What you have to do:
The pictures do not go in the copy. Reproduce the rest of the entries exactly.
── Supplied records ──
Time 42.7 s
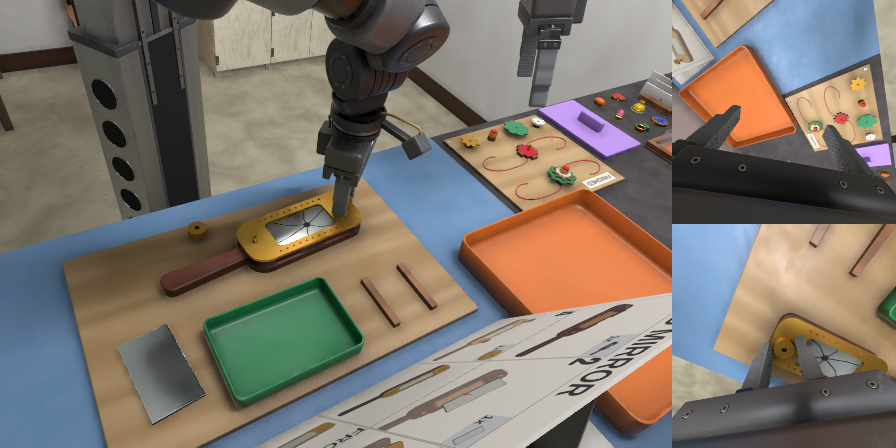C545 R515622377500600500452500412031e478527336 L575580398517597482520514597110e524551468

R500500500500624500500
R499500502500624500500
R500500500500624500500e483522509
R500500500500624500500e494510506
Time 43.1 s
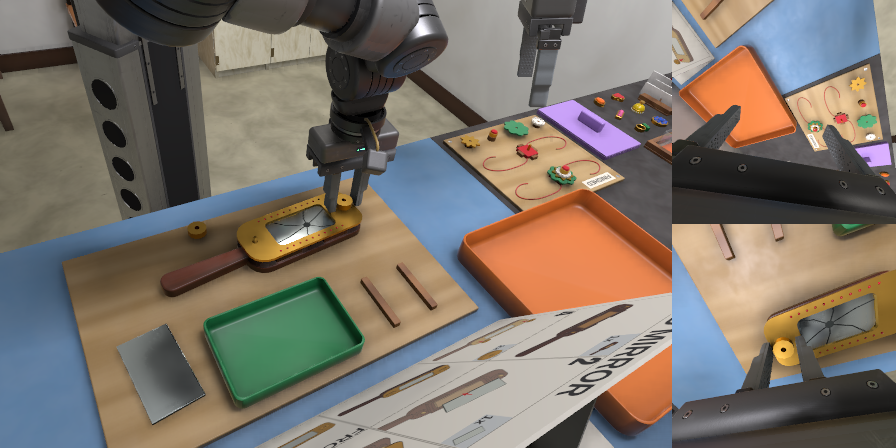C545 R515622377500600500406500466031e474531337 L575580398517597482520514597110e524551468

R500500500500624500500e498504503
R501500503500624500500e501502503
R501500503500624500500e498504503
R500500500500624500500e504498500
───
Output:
Time 42.7 s
C545 R515622377500600500452500412031e478527336 L575580398517597482520514597110e524551468

R500500500500624500500
R499500502500624500500
R500500500500624500500e483522509
R500500500500624500500e494510506
Time 43.1 s
C545 R515622377500600500406500466031e474531337 L575580398517597482520514597110e524551468

R500500500500624500500e498504503
R501500503500624500500e501502503
R501500503500624500500e498504503
R500500500500624500500e504498500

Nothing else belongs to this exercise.